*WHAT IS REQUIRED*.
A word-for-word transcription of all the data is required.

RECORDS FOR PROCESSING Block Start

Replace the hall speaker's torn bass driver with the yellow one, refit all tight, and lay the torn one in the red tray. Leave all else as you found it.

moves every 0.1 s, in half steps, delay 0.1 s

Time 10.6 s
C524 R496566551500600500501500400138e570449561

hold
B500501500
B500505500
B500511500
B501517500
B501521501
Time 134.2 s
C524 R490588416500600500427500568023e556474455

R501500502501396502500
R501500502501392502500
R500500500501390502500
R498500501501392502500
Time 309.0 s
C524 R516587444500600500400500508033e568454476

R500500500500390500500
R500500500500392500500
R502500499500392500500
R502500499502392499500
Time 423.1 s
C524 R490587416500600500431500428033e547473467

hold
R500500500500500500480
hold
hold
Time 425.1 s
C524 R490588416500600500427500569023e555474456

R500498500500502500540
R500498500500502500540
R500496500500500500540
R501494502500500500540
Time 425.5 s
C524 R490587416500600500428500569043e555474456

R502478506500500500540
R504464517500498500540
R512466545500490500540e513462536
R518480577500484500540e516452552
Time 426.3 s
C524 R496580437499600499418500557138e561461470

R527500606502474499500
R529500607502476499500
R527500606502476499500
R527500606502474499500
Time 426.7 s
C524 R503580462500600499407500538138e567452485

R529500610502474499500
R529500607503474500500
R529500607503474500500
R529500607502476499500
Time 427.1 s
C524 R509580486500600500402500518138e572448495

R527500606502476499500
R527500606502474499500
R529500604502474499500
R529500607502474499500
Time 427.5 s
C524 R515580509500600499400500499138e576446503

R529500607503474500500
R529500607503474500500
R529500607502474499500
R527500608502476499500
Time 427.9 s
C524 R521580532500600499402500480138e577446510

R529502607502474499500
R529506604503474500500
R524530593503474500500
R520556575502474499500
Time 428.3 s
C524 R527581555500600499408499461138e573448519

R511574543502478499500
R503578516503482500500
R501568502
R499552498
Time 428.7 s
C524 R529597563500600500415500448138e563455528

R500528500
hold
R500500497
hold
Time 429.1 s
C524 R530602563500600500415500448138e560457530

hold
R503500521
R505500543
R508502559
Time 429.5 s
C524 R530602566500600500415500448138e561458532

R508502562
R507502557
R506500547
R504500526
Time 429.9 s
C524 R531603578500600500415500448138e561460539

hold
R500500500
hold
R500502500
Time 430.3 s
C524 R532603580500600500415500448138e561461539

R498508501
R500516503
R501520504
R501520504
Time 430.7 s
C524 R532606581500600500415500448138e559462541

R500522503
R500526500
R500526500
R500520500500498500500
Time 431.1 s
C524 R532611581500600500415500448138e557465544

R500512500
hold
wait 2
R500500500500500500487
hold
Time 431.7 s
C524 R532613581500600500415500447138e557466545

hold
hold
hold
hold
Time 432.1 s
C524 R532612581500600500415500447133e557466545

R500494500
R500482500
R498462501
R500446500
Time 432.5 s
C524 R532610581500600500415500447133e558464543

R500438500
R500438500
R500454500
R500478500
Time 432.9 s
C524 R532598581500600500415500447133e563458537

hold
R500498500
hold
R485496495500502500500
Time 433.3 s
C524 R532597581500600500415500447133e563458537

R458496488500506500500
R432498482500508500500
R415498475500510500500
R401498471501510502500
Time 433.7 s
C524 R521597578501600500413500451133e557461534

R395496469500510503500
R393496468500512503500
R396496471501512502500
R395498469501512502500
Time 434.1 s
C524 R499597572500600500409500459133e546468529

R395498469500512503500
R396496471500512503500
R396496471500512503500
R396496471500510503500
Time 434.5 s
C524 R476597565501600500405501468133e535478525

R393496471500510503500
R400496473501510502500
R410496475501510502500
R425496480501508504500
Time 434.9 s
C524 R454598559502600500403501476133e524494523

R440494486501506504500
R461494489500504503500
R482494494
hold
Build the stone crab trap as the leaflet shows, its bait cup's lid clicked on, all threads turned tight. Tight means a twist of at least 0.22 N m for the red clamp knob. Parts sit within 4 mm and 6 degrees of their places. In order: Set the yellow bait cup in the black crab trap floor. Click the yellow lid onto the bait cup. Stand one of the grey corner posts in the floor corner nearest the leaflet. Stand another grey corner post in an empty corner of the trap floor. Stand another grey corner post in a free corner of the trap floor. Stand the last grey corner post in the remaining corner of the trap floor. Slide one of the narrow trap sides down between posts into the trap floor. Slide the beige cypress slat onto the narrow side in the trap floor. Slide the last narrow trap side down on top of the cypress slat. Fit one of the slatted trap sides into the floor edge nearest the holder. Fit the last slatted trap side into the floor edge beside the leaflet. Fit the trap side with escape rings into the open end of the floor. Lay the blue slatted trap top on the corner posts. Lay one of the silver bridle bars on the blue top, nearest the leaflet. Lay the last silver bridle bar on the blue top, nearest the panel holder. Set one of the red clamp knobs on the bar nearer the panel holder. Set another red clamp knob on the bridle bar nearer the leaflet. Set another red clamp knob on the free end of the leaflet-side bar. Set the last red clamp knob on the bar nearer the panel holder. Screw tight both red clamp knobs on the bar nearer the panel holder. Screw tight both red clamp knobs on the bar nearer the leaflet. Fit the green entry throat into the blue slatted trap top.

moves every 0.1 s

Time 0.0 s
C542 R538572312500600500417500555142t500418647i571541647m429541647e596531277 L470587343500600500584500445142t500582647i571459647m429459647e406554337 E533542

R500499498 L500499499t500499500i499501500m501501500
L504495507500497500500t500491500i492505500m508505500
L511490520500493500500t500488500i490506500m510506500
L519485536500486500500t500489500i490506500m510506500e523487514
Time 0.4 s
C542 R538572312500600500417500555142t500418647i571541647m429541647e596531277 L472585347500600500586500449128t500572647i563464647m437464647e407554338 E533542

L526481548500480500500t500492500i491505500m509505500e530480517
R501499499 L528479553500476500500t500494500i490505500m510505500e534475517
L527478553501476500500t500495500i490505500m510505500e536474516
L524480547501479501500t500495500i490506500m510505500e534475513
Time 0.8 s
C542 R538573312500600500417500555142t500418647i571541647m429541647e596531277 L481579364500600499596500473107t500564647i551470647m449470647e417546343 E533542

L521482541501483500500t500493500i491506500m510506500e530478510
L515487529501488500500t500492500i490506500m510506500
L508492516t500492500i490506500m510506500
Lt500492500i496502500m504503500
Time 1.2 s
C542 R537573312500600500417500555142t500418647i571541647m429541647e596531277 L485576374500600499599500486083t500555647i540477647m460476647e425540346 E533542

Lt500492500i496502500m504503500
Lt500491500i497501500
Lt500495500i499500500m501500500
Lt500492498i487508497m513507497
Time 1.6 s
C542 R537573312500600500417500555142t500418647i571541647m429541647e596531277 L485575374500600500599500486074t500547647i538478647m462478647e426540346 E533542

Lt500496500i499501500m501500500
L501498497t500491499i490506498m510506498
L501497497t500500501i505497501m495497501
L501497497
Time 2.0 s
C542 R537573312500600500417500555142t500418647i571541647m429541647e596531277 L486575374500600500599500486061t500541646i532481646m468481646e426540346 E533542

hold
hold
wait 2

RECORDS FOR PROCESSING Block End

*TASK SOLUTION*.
Replace the hall speaker's torn bass driver with the yellow one, refit all tight, and lay the torn one in the red tray. Leave all else as you found it.

moves every 0.1 s, in half steps, delay 0.1 s

Time 10.6 s
C524 R496566551500600500501500400138e570449561

hold
B500501500
B500505500
B500511500
B501517500
B501521501
Time 134.2 s
C524 R490588416500600500427500568023e556474455

R501500502501396502500
R501500502501392502500
R500500500501390502500
R498500501501392502500
Time 309.0 s
C524 R516587444500600500400500508033e568454476

R500500500500390500500
R500500500500392500500
R502500499500392500500
R502500499502392499500
Time 423.1 s
C524 R490587416500600500431500428033e547473467

hold
R500500500500500500480
hold
hold
Time 425.1 s
C524 R490588416500600500427500569023e555474456

R500498500500502500540
R500498500500502500540
R500496500500500500540
R501494502500500500540
Time 425.5 s
C524 R490587416500600500428500569043e555474456

R502478506500500500540
R504464517500498500540
R512466545500490500540e513462536
R518480577500484500540e516452552
Time 426.3 s
C524 R496580437499600499418500557138e561461470

R527500606502474499500
R529500607502476499500
R527500606502476499500
R527500606502474499500
Time 426.7 s
C524 R503580462500600499407500538138e567452485

R529500610502474499500
R529500607503474500500
R529500607503474500500
R529500607502476499500
Time 427.1 s
C524 R509580486500600500402500518138e572448495

R527500606502476499500
R527500606502474499500
R529500604502474499500
R529500607502474499500
Time 427.5 s
C524 R515580509500600499400500499138e576446503

R529500607503474500500
R529500607503474500500
R529500607502474499500
R527500608502476499500
Time 427.9 s
C524 R521580532500600499402500480138e577446510

R529502607502474499500
R529506604503474500500
R524530593503474500500
R520556575502474499500
Time 428.3 s
C524 R527581555500600499408499461138e573448519

R511574543502478499500
R503578516503482500500
R501568502
R499552498
Time 428.7 s
C524 R529597563500600500415500448138e563455528

R500528500
hold
R500500497
hold
Time 429.1 s
C524 R530602563500600500415500448138e560457530

hold
R503500521
R505500543
R508502559
Time 429.5 s
C524 R530602566500600500415500448138e561458532

R508502562
R507502557
R506500547
R504500526
Time 429.9 s
C524 R531603578500600500415500448138e561460539

hold
R500500500
hold
R500502500
Time 430.3 s
C524 R532603580500600500415500448138e561461539

R498508501
R500516503
R501520504
R501520504
Time 430.7 s
C524 R532606581500600500415500448138e559462541

R500522503
R500526500
R500526500
R500520500500498500500
Time 431.1 s
C524 R532611581500600500415500448138e557465544

R500512500
hold
wait 2
R500500500500500500487
hold
Time 431.7 s
C524 R532613581500600500415500447138e557466545

hold
hold
hold
hold
Time 432.1 s
C524 R532612581500600500415500447133e557466545

R500494500
R500482500
R498462501
R500446500
Time 432.5 s
C524 R532610581500600500415500447133e558464543

R500438500
R500438500
R500454500
R500478500
Time 432.9 s
C524 R532598581500600500415500447133e563458537

hold
R500498500
hold
R485496495500502500500
Time 433.3 s
C524 R532597581500600500415500447133e563458537

R458496488500506500500
R432498482500508500500
R415498475500510500500
R401498471501510502500
Time 433.7 s
C524 R521597578501600500413500451133e557461534

R395496469500510503500
R393496468500512503500
R396496471501512502500
R395498469501512502500
Time 434.1 s
C524 R499597572500600500409500459133e546468529

R395498469500512503500
R396496471500512503500
R396496471500512503500
R396496471500510503500
Time 434.5 s
C524 R476597565501600500405501468133e535478525

R393496471500510503500
R400496473501510502500
R410496475501510502500
R425496480501508504500
Time 434.9 s
C524 R454598559502600500403501476133e524494523

R440494486501506504500
R461494489500504503500
R482494494
hold
Build the stone crab trap as the leaflet shows, its bait cup's lid clicked on, all threads turned tight. Tight means a twist of at least 0.22 N m for the red clamp knob. Parts sit within 4 mm and 6 degrees of their places. In order: Set the yellow bait cup in the black crab trap floor. Click the yellow lid onto the bait cup. Stand one of the grey corner posts in the floor corner nearest the leaflet. Stand another grey corner post in an empty corner of the trap floor. Stand another grey corner post in a free corner of the trap floor. Stand the last grey corner post in the remaining corner of the trap floor. Slide one of the narrow trap sides down between posts into the trap floor. Slide the beige cypress slat onto the narrow side in the trap floor. Slide the last narrow trap side down on top of the cypress slat. Fit one of the slatted trap sides into the floor edge nearest the holder. Fit the last slatted trap side into the floor edge beside the leaflet. Fit the trap side with escape rings into the open end of the floor. Lay the blue slatted trap top on the corner posts. Lay one of the silver bridle bars on the blue top, nearest the leaflet. Lay the last silver bridle bar on the blue top, nearest the panel holder. Set one of the red clamp knobs on the bar nearer the panel holder. Set another red clamp knob on the bridle bar nearer the leaflet. Set another red clamp knob on the free end of the leaflet-side bar. Set the last red clamp knob on the bar nearer the panel holder. Screw tight both red clamp knobs on the bar nearer the panel holder. Screw tight both red clamp knobs on the bar nearer the leaflet. Fit the green entry throat into the blue slatted trap top.

moves every 0.1 s

Time 0.0 s
C542 R538572312500600500417500555142t500418647i571541647m429541647e596531277 L470587343500600500584500445142t500582647i571459647m429459647e406554337 E533542

R500499498 L500499499t500499500i499501500m501501500
L504495507500497500500t500491500i492505500m508505500
L511490520500493500500t500488500i490506500m510506500
L519485536500486500500t500489500i490506500m510506500e523487514
Time 0.4 s
C542 R538572312500600500417500555142t500418647i571541647m429541647e596531277 L472585347500600500586500449128t500572647i563464647m437464647e407554338 E533542

L526481548500480500500t500492500i491505500m509505500e530480517
R501499499 L528479553500476500500t500494500i490505500m510505500e534475517
L527478553501476500500t500495500i490505500m510505500e536474516
L524480547501479501500t500495500i490506500m510505500e534475513
Time 0.8 s
C542 R538573312500600500417500555142t500418647i571541647m429541647e596531277 L481579364500600499596500473107t500564647i551470647m449470647e417546343 E533542

L521482541501483500500t500493500i491506500m510506500e530478510
L515487529501488500500t500492500i490506500m510506500
L508492516t500492500i490506500m510506500
Lt500492500i496502500m504503500
Time 1.2 s
C542 R537573312500600500417500555142t500418647i571541647m429541647e596531277 L485576374500600499599500486083t500555647i540477647m460476647e425540346 E533542

Lt500492500i496502500m504503500
Lt500491500i497501500
Lt500495500i499500500m501500500
Lt500492498i487508497m513507497
Time 1.6 s
C542 R537573312500600500417500555142t500418647i571541647m429541647e596531277 L485575374500600500599500486074t500547647i538478647m462478647e426540346 E533542

Lt500496500i499501500m501500500
L501498497t500491499i490506498m510506498
L501497497t500500501i505497501m495497501
L501497497
Time 2.0 s
C542 R537573312500600500417500555142t500418647i571541647m429541647e596531277 L486575374500600500599500486061t500541646i532481646m468481646e426540346 E533542

hold
hold
wait 2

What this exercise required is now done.